Calculate the magnitude of the damping constant b.

## Homework Equations

(1) $$\omega$$'=$$\sqrt{k/m-(b/2m)^2}$$ where $$\omega$$' is the damped angular frequency

(2) x(t)=Ae^(-bt/2m)cos($$\omega$$'t) where x(t)=displacement, A=amplitude, t=time, e=natural exponential, w'=as above.

## The Attempt at a Solution

I cannot see how you can calculate the damping constant from the data given. Equation (1) above has two unknowns w' and b, while equation (2) has three x(t), b and w'.

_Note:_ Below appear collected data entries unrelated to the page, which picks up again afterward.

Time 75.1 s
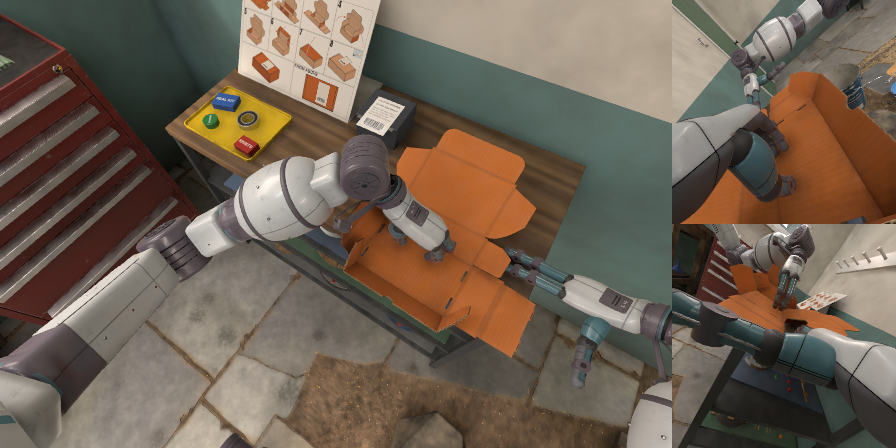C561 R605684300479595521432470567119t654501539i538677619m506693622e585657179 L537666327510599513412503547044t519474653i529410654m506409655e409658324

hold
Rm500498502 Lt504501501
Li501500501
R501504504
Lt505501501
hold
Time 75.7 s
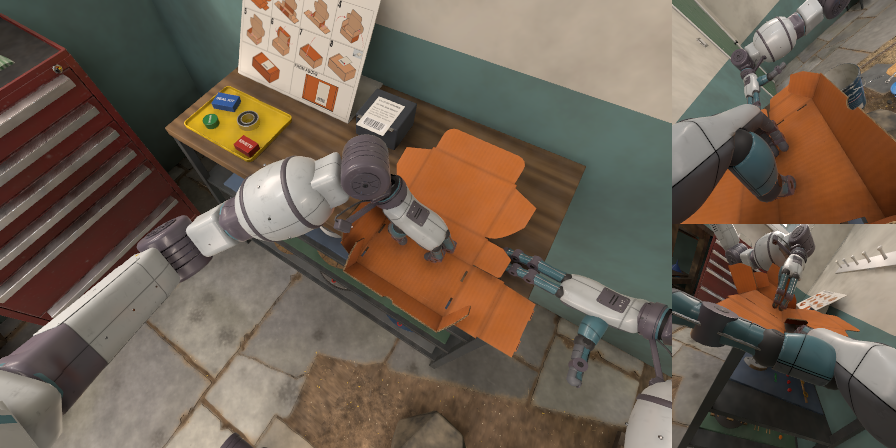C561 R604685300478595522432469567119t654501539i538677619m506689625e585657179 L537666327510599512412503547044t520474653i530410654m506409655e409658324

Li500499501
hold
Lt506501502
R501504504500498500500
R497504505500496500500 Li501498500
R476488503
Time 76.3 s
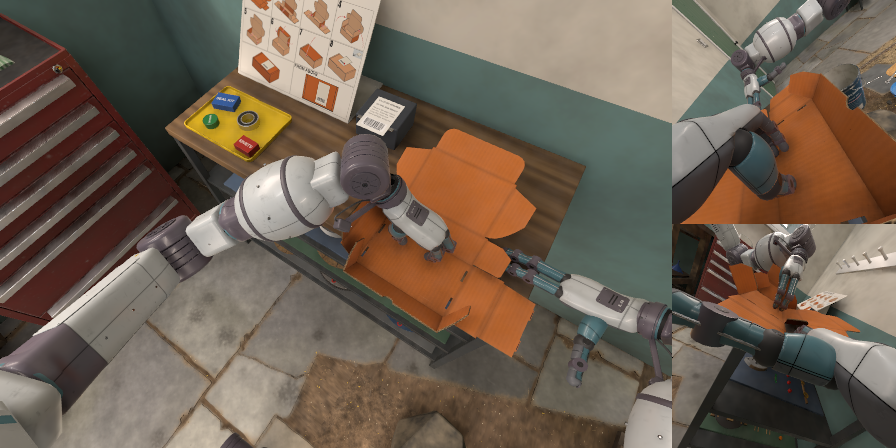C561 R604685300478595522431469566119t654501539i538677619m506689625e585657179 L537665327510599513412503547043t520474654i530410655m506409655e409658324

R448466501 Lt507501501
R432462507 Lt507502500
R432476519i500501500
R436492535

I tried to rearrange equation (2) to get w' as the subject, but found I was unable to separate the variables. I also attempted setting w' as equal to $$\sqrt{k/m}$$, but this gave the wrong answer too. I'm really just stabbing in the dark, so some help to understand how to go about it is what I need.

I must be missing something obvious and fundamental, for instance is there another way you can calculate $$\omega$$' from the given data?

Please help!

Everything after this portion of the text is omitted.